Let's invent a language that has identifiers with combinations of upper
case letters and a dot as valid names. But let's suppose that '.' is
also used as Object.something. When you are lexing this, you don't have
any context so you don't know whether to return say ID or OBJECT DOT
METHOD. This should tell you that you don't want to use tokens like
that, but make compound parsing rules that work on more primitive lexing
tokens.
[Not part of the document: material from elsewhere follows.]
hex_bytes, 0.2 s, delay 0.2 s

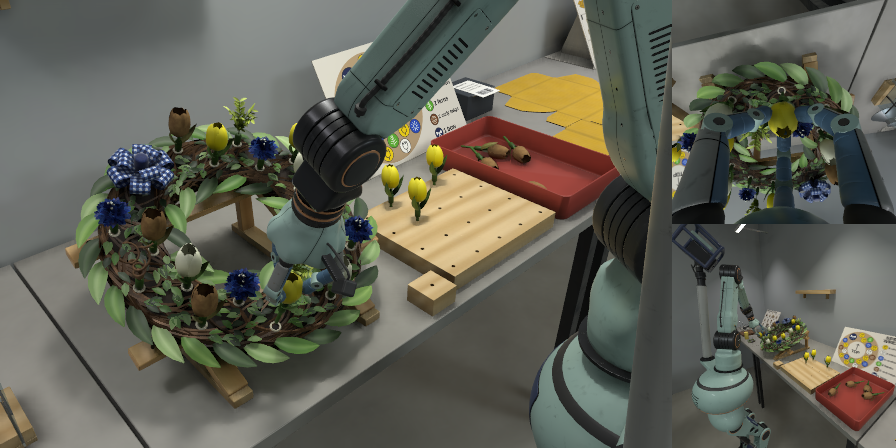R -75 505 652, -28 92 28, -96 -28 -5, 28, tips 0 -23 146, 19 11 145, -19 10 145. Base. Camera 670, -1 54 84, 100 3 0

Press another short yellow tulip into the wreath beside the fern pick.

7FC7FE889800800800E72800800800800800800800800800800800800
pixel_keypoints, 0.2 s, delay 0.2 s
Then you can do this for your lexer:

fragment
LETTERS : 'A'..'Z';
ID: LETTERS+;
DOT: '.' ;

So whether the input is an ID or an object reference the parser will
get: ID DOT ID

In your parser you can now do:

thingy: ID (DOT ID)? ;

Now, if you know that the declaration of something being an object will
ALWAYS precede the use of it as the parser sees it (line 1 through line
nnn), then when you see a declaration (let's say it is: object ID; which
makes no sense really but you get the point, then you can do this:

OBJECT : 'object' ;
SEMI : ';';

objdecl : OBJECT o=ID SEMI
		{ Some code to add o.text into a symbol table }

Now your thingy rule is (just where you put the actions depends on how
you detect (DOT ID)? and so on, but again this is just a silly example:

thingy: object=ID (DOT method=ID)? 
	{
		Code that sees if object.text is declared as an object 
		If not assemble the bits of .text into a full id
	}
	->{thingy::isObject}? ^(OREF $object $method)
	->                    ^(ID[$thingy::idtext])
;

You need to add some local variables to check and so on.
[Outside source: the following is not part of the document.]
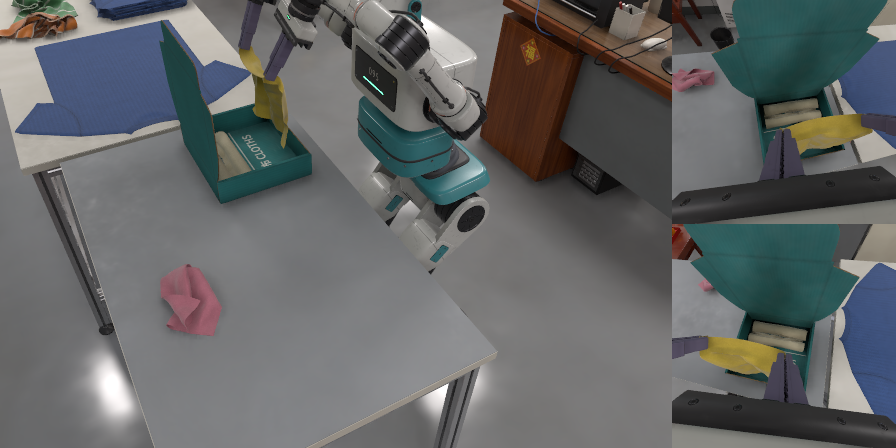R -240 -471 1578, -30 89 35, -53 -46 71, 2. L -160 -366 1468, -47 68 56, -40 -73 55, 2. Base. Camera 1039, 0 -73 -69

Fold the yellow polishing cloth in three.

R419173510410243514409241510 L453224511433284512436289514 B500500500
Languages may be syntactically constructed such that you cannot
guarantee to see the OBJECT declaration before the use of it. In this
case you have to rewrite the tree as it, then use a tree parser/pass to
find all the declarations at the correct scope, then reparse the tree
with that information and rewrite it with the correct context. A
difficult to parse language like C++ comes to mind for instance. 

So:
 - Split your tokens into the largest character collections that don't
mean it is too 
   late by the time the parser gets it (I know that doesn't sound too
well defined, 
   if in doubt make new tokens);
 - Construct parser rules that will accept all the combinations of these
that COULD be semantically
   valid. Note that you might end up constructing parser rules that
accept token strings that are
   syntactically invalid and have to reject them once you know the
context;
 - Either in the first pass if you have all the info as you go, or in a
subsequent pass if not,
   rewrite a tree that is now both syntactically and semantically valid.
Use as many passes as you
   need to do different things but bear in mind performance when making
multiple passes.

Then you will have a tree that you can optimize, walk for code gen, and
so on.

Hope that helps,

Jim